Note that \(\sum _{\textbf{x}_h \in X'_1}\Vert \textbf{x}_h-\textbf{c}'_1\Vert _p=0\) and \(\sum _{\textbf{x}_h \in X_1}\Vert \textbf{x}_h-\textbf{c}_1\Vert _p \ge \sum _{h=1}^{t}\Vert \textbf{x}_{j_h}-\textbf{c}_1\Vert _p\).
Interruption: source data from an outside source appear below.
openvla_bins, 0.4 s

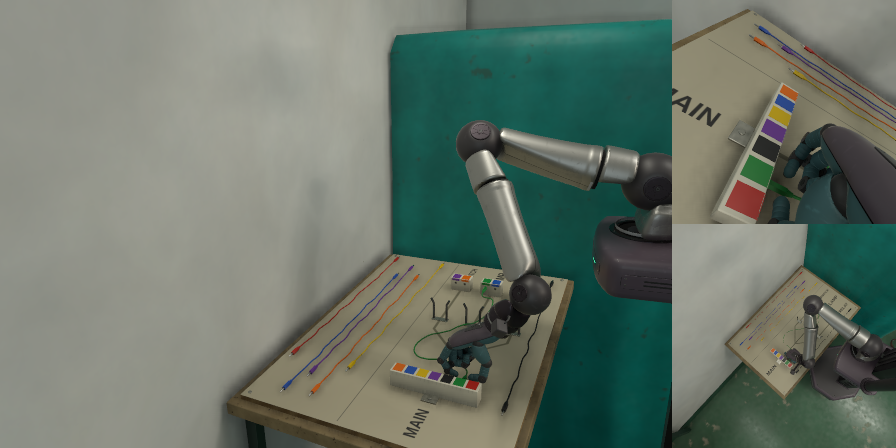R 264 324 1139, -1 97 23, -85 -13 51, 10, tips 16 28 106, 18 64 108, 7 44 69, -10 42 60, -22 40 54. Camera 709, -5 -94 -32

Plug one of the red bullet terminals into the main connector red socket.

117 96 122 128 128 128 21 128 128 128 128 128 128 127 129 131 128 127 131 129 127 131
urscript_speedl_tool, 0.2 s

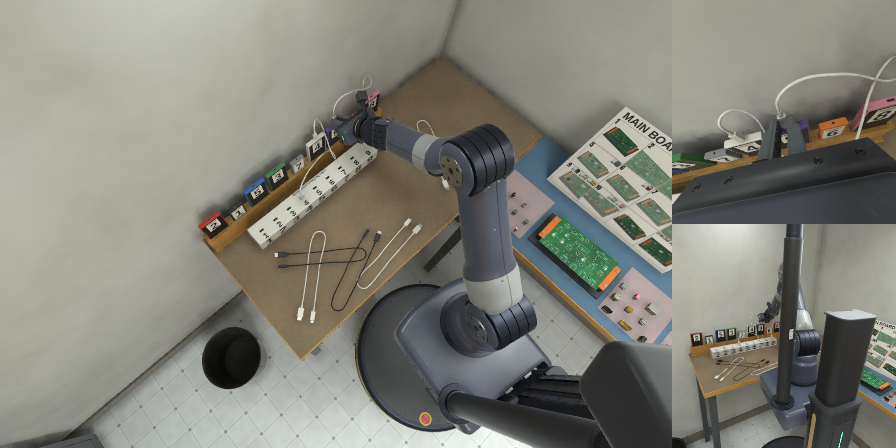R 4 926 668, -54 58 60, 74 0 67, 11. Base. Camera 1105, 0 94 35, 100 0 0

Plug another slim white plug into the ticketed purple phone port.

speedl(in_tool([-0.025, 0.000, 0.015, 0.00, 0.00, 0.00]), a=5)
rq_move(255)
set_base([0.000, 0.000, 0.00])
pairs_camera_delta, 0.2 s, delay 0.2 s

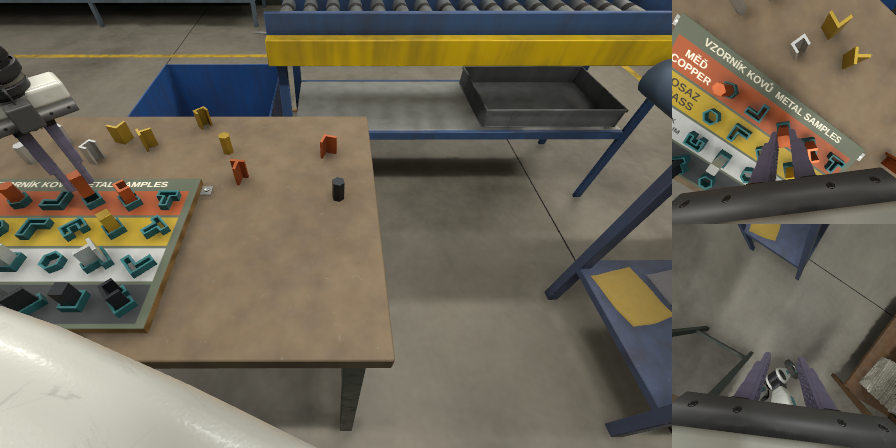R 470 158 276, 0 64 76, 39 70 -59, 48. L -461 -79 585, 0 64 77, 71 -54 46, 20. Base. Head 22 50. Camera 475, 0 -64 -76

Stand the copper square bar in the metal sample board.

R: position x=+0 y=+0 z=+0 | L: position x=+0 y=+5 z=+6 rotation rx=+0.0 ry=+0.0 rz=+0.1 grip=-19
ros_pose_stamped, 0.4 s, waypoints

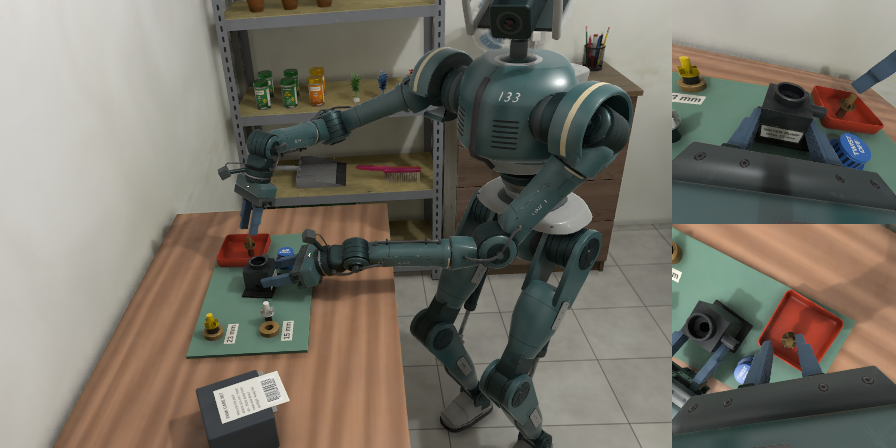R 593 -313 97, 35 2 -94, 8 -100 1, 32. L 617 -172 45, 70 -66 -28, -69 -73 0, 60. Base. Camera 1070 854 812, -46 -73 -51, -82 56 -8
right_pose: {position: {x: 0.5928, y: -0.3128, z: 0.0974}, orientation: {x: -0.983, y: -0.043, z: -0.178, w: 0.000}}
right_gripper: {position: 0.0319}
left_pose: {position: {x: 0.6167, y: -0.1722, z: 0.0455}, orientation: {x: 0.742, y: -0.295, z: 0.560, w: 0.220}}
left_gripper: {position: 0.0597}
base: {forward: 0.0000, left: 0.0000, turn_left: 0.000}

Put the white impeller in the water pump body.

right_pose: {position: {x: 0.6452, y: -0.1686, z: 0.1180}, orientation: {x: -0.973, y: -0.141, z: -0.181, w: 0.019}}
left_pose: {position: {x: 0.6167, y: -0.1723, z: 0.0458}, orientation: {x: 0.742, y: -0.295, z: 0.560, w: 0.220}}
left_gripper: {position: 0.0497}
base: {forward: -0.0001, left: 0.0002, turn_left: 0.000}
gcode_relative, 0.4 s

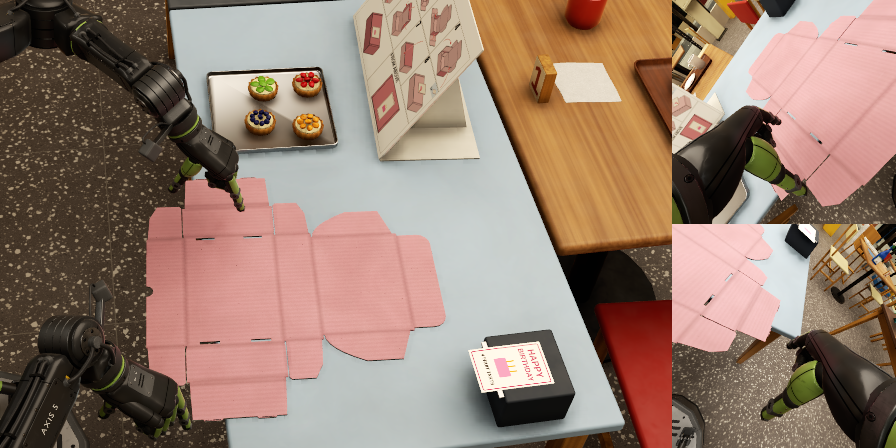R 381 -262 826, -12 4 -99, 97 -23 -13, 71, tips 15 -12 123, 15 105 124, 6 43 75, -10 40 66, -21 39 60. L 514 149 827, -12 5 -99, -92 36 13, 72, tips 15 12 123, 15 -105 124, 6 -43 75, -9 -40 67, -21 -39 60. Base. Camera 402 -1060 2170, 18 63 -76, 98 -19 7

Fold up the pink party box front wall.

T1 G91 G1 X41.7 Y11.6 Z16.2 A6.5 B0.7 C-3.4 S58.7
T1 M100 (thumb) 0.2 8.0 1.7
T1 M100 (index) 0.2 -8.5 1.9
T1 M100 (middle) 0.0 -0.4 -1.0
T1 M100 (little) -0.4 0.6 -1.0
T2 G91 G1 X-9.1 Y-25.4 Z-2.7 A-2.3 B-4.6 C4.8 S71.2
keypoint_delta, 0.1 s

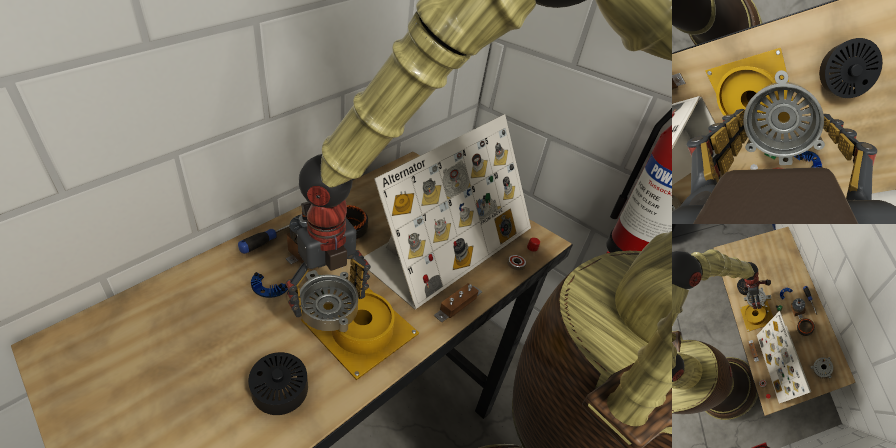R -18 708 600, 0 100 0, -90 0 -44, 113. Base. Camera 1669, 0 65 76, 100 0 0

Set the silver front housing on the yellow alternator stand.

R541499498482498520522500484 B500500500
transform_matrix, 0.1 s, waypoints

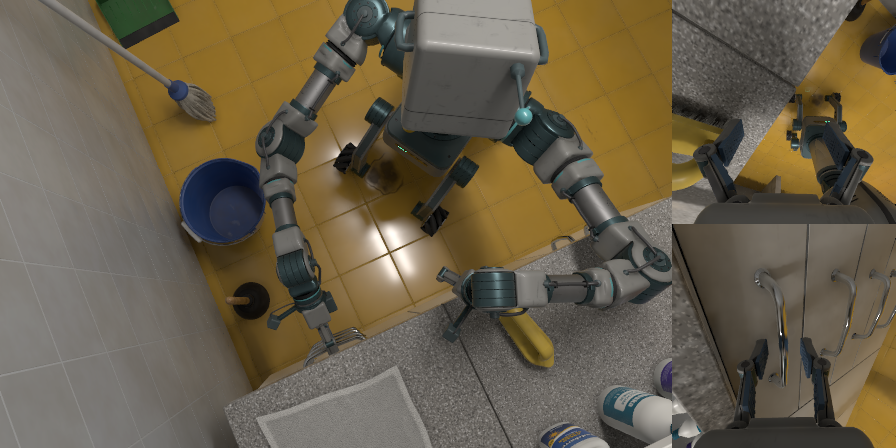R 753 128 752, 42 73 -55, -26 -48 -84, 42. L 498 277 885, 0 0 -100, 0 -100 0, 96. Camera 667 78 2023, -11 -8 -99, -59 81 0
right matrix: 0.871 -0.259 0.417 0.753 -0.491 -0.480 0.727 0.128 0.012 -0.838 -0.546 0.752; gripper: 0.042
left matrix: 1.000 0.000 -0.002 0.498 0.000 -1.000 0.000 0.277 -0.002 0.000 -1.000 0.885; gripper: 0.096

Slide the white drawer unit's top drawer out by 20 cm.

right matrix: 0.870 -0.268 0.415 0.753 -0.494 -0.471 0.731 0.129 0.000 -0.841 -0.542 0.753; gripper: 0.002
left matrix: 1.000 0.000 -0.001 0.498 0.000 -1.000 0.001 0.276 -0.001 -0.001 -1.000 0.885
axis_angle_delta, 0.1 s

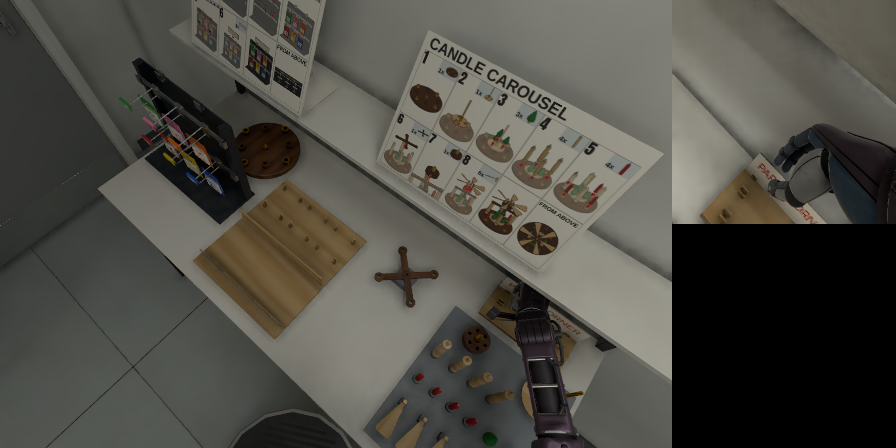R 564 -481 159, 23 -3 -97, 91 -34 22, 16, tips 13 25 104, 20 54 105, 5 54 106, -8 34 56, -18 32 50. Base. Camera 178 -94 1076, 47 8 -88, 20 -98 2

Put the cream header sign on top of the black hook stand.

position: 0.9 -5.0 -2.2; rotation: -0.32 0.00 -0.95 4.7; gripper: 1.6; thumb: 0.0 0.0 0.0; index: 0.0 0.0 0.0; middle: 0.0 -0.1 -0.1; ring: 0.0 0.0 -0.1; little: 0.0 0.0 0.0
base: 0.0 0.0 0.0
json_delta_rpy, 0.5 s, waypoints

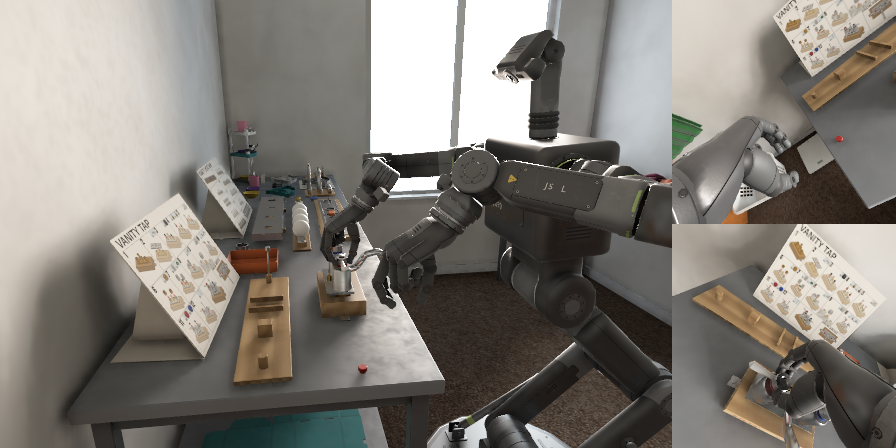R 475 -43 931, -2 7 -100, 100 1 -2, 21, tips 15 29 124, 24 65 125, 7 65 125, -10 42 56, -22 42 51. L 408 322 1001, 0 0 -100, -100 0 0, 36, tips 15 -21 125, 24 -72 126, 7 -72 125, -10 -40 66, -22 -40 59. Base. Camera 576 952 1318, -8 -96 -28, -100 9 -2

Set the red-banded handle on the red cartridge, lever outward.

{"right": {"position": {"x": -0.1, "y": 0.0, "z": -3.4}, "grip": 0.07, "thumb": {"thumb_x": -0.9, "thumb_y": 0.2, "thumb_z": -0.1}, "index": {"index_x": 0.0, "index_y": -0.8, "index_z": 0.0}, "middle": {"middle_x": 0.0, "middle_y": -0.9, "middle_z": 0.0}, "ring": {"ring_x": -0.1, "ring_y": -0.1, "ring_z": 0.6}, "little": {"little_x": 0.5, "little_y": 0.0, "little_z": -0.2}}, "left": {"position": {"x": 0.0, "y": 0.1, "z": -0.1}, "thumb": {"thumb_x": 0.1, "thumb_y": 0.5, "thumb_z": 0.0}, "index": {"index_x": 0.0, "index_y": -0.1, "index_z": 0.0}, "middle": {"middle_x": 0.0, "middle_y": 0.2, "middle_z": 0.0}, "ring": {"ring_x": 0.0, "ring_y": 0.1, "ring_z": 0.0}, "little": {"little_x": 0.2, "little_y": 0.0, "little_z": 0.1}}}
Also by the construction of \(X'_1,\ldots ,X'_k\) and because \(\textbf{c}_{i}=\textbf{c}'_{i}\) for \(i \in \{2,\ldots ,k\}\), we have that

$$\begin{aligned} \sum _{i=2}^{k}\big (\sum _{\textbf{x}_h \in X'_i}\Vert \textbf{x}_h-\textbf{c}'_i\Vert _p -\sum _{\textbf{x}_h \in X_i}\Vert \textbf{x}_h-\textbf{c}_i\Vert _p\big )=&\sum _{h=1}^{t}\Vert \textbf{x}_{j_h}-\textbf{c}'_{i_h}\Vert _p -\sum _{h=1}^t\Vert \textbf{x}_{i_h}-\textbf{c}_{i_h}\Vert _p\\ =&\sum _{h=1}^{t}\Vert \textbf{x}_{j_h}-\textbf{c}_{i_h}\Vert _p -\sum _{h=1}^t\Vert \textbf{x}_{i_h}-\textbf{c}_{i_h}\Vert _p. \end{aligned}$$

Then extending (7) and applying the triangle inequality twice, we obtain that

$$\begin{aligned}&\textsf{cost}(X'_1,\ldots ,X'_k,\textbf{c}'_1,\ldots ,\textbf{c}'_k) - \textsf{cost}(X_1,\ldots ,X_k,\textbf{c}_1,\ldots ,\textbf{c}_k)\\&\le - \sum _{h=1}^{t}\Vert \textbf{x}_{j_h}-\textbf{c}_1\Vert _p+\sum _{h=1}^{t}\Vert \textbf{x}_{j_h}-\textbf{c}_{i_h}\Vert _p -\sum _{h=1}^{t}\Vert \textbf{x}_{i_h}-\textbf{c}_{i_h}\Vert _p \\&= \sum _{h=1}^{t}\big (-\Vert \textbf{x}_{j_h}-\textbf{c}_1\Vert _p+\Vert \textbf{x}_{j_h}-\textbf{c}_{i_h}\Vert _p-\Vert \textbf{x}_{i_h}-\textbf{c}_{i_h}\Vert _p\big )\\&\le \sum _{h=1}^{t}\big (\Vert \textbf{x}_{i_h}-\textbf{c}_{i_h}\Vert _p-\Vert \textbf{c}_1-\textbf{c}_{i_h}\Vert _p\big ) \\&\le \sum _{h=1}^t\Vert \textbf{x}_{i_h}-\textbf{c}_1\Vert _p \le t\Vert \textbf{x}_j-\textbf{c}_1\Vert _p \le s\Vert \textbf{x}_j-\textbf{c}_1\Vert _p \end{aligned}$$

as required by the lemma.\(\square \)

Our next lemma shows that we can solve Parameterized Equal Clustering in a polynomial time if the cluster size is sufficiently big with respect to the budget.

Lemma 6

There is a polynomial-time algorithm that, given a collection \(\textbf{X}=\{\textbf{x}_1,\ldots ,\textbf{x}_n\}\) of n points of \(\mathbb {Z}^d\), a positive integer k such that n is divisible by k, and a nonnegative integer B such that \(\frac{n}{k}\ge 4B+1\), either computes \(\textsf{Opt}(X,k)\le B\) and produces an equal k-clustering of minimum cost or correctly concludes that \(\textsf{Opt}(\textbf{X},k)>B\).

Proof

Let \(\textbf{X}=\{\textbf{x}_1,\ldots ,\textbf{x}_n\}\) be a collection of n points of \(\mathbb {Z}^d\) and let k be a positive integer such that n is divisible by k, and suppose that \(s=\frac{n}{k}\ge 4B+1\) for a nonnegative integer B.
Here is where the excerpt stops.